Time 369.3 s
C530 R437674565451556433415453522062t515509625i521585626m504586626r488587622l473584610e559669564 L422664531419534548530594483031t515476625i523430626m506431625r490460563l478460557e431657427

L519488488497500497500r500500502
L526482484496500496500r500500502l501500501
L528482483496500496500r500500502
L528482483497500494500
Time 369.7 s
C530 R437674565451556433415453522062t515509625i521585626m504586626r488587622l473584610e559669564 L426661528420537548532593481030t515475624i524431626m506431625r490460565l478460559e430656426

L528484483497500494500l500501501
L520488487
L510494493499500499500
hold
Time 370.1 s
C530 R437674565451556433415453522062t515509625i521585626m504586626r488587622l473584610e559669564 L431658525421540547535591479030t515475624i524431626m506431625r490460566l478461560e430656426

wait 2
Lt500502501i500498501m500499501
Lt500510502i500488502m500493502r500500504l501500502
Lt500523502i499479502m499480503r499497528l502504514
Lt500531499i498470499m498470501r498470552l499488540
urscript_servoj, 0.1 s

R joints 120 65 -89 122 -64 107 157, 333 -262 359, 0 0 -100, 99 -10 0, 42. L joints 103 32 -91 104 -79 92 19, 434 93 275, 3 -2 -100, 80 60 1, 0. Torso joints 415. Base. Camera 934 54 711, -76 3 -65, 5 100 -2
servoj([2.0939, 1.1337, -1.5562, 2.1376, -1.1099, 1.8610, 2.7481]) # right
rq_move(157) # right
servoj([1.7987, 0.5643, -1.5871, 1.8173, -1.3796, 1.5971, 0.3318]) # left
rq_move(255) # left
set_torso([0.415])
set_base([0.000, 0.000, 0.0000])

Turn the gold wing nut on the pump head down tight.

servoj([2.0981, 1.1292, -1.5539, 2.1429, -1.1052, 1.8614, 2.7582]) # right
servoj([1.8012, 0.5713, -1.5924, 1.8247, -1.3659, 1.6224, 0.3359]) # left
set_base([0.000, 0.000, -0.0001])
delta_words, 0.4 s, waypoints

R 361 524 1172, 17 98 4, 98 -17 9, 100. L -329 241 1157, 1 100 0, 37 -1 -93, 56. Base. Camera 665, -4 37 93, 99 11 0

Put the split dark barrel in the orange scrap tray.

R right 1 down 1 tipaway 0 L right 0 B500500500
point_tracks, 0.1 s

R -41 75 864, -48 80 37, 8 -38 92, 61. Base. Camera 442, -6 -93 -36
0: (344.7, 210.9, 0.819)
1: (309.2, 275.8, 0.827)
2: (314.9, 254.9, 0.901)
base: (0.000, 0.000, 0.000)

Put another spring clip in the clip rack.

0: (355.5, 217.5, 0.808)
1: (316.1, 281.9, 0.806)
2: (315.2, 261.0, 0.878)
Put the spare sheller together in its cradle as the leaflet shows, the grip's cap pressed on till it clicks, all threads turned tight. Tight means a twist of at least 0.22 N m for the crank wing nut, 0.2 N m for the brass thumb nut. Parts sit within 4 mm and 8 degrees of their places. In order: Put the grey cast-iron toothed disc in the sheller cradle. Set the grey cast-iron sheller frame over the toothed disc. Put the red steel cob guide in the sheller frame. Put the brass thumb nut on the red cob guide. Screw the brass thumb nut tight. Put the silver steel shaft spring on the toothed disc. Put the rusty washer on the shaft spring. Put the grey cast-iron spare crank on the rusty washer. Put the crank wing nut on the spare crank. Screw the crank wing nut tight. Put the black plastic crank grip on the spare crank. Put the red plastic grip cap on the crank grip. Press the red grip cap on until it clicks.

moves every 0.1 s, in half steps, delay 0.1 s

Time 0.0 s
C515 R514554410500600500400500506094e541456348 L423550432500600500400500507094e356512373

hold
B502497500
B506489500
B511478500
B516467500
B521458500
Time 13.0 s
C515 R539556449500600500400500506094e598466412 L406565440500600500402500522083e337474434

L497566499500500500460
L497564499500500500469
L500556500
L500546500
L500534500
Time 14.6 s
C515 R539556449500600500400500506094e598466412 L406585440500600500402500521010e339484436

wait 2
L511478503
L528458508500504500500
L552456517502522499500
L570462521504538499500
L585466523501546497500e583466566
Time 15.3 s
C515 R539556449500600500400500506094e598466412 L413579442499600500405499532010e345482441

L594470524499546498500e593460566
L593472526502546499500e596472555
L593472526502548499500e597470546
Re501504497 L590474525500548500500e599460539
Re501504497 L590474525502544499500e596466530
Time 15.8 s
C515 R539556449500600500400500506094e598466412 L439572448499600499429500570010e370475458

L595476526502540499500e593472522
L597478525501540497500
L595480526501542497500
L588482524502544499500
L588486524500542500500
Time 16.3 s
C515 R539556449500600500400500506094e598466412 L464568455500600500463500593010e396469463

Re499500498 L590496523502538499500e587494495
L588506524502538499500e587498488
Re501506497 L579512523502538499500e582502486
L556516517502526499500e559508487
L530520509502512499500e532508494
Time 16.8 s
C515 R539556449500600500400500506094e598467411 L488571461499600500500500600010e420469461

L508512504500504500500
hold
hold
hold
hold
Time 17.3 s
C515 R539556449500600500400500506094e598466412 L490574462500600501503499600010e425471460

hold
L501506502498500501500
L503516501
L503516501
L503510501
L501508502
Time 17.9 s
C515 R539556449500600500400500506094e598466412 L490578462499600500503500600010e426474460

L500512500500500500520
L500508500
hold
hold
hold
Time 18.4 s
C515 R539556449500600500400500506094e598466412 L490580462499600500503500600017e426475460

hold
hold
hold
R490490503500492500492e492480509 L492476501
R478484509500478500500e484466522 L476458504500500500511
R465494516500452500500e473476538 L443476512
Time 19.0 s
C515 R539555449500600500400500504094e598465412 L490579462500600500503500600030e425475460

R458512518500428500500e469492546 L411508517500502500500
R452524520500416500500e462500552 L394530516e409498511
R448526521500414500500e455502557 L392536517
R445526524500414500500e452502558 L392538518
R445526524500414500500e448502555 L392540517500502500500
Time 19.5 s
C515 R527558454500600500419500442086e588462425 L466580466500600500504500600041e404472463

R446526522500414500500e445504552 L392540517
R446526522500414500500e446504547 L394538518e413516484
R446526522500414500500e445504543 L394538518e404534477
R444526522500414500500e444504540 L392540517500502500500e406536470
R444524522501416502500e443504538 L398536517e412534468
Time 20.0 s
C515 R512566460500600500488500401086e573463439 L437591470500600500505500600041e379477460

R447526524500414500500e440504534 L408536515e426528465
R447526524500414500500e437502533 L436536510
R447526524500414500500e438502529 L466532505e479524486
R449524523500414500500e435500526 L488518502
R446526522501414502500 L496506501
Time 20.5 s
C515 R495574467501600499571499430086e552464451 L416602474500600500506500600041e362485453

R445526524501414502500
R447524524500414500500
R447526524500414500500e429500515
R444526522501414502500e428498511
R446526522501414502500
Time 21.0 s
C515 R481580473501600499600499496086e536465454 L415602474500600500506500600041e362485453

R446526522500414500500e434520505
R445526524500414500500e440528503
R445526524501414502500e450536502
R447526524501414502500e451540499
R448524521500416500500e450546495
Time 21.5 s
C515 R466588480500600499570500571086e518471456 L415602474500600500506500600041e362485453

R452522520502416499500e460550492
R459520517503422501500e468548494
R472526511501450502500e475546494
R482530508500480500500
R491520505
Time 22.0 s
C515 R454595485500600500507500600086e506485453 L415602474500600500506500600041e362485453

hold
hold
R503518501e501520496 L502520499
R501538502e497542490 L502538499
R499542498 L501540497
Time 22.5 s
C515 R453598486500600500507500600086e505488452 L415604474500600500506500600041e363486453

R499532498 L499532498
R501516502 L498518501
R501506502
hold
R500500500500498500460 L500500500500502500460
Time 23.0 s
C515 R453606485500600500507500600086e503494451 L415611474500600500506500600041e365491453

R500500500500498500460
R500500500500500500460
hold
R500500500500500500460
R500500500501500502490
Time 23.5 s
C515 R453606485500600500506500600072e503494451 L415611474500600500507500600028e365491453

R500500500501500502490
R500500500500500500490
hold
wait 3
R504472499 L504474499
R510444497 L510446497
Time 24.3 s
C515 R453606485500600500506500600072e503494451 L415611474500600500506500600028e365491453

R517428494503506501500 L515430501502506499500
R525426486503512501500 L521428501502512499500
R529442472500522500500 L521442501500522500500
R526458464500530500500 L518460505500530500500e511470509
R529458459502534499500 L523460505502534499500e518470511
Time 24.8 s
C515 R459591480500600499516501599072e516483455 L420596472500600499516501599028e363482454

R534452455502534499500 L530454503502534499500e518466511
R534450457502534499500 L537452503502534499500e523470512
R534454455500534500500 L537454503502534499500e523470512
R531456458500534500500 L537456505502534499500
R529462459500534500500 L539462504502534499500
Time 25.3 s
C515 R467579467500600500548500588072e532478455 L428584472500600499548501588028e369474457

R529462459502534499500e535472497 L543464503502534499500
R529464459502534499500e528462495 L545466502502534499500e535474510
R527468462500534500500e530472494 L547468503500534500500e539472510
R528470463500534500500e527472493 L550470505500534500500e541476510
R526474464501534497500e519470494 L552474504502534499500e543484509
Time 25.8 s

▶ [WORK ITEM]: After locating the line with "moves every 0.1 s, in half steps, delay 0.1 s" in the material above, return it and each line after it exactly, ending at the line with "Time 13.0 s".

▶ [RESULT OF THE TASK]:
moves every 0.1 s, in half steps, delay 0.1 s

Time 0.0 s
C515 R514554410500600500400500506094e541456348 L423550432500600500400500507094e356512373

hold
B502497500
B506489500
B511478500
B516467500
B521458500
Time 13.0 s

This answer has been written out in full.